Probably the greatest diversity of reef fish is found among those living as predators of other reef organisms. Because of their great mobility, fish predators can feed over vast ranges of territory, and many live in schools. Food available in the reef water mass includes everything from organic detritus, phyto- and zooplankton, and larger prey items like larval and juvenile fish to fully grown fish. Some mobile species like rays, even whale sharks, can be considered predatory but specialize on engulfing great volumes of water from which they sieve and concentrate suspended plankton (filter or suspension feeders). Some free-swimming predators simply pick off small, individual prey items, one at a time. Garden eels emerge from burrows in the sand, waiting to pick off food items drifting by in the current. Many reef predators are specialists, well adapted for feeding on all kinds of reef dwellers including coral, sponges (angelfish), worms, or mollusks living on or within the reef structure (benthivores). Some benthivores like pufferfish blow out a jet of water to excavate the sand pockets on a reef where burrowing prey like worms and crustaceans are living. Other specialists with strong jaws and crushing teeth (stingrays, pufferfish, triggerfish) can attack shelled prey like mollusks or sea urchins and are termed “durophages”. Some reef predators live as “ambush predators”, awaiting close approach of prey that they grab by rapid mouth gaping (scorpion-fish, toad-fish) or by pouncing on prey (lizardfish, lionfish). At higher levels of the food chain, fast-swimming predators like jacks, barracuda, and sharks are after large fish prey.
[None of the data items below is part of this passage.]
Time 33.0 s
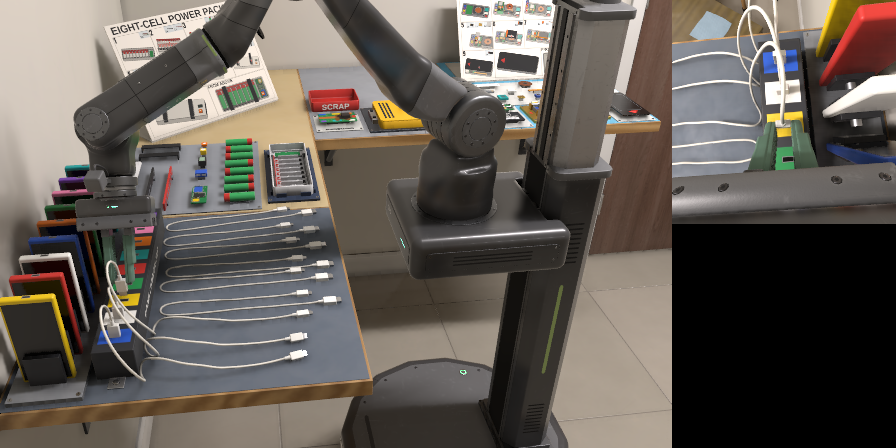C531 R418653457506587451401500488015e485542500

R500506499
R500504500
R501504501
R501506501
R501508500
All of the foregoing fish feeding types rely mostly on daylight for locating their food sources by sight. At night, the entire reef “stage” is repopulated by species adapted to darkness in a remarkable changeover at dusk that is reversed at dawn. In daytime, fish abundance and diversity is far greater on a reef than at night, and time-lapse recordings reveal a genuine “blizzard” of fish! In order to avoid visual predators, potential prey fish take up protected, sheltered locations against the backdrop of a reef wall or beneath overhangs. Under cover of darkness, many vulnerable fish venture farther away from the protection of the reef to do their own foraging. Nevertheless, many nocturnal predators like moray eels are specialized at finding prey by chemosensation. By night many macroinvertebrates like crinoids (feather stars) and basketstars that are cryptic or hidden within the framework by day emerge for suspension feeding or hunting (octopi, lobsters, crabs). It is quite clear that the striking differences in the presence and activity of reef fish and their potential prey are largely based on “risk-benefit” factors in the struggle for survival on a coral reef.

Finally, the vast diversity of reef fish that live in highly specialized associations (partnerships or symbioses) with other reef species deserve mention. Prominent examples are the clownish that live comfortably within the stinging tentacles of a host anemone, or the small clingfish that attach to feather star arms. The clownfish-anemone symbiosis is a true mutualism (each species benefiting). By day, elongated trumpetfish hover, head-down, awaiting unsuspecting prey passing beneath them, but at night can be found hovering within the protection of sea whip branches in a kind of mimicry, suggesting that even under cover of darkness, there are predators lurking.

Turtles

Divers on coral reefs frequently see sea turtles, both hawksbill and green turtles on reefs worldwide – despite the fact that their numbers were drastically reduced ever since human fishing began to alter “natural” reef communities. The smaller hawksbills actually feed on sponges that are the preferred diet of few other reef animals except for angelfish, but also consume seaweed (the macroalga Sargassum) that also grow on reef surfaces. Green turtles feed on the sea grass (Thalassia) that forms vast beds closely associated with coral reefs, leading to the term “turtle grass”, and also graze the “algal turf” that grows on rock surfaces of reefs. Coral reef ecologists recognize that these turtles play a role very similar to herbivorous fishes on reefs that has (or formerly had) a significant influence on coral reef community structure.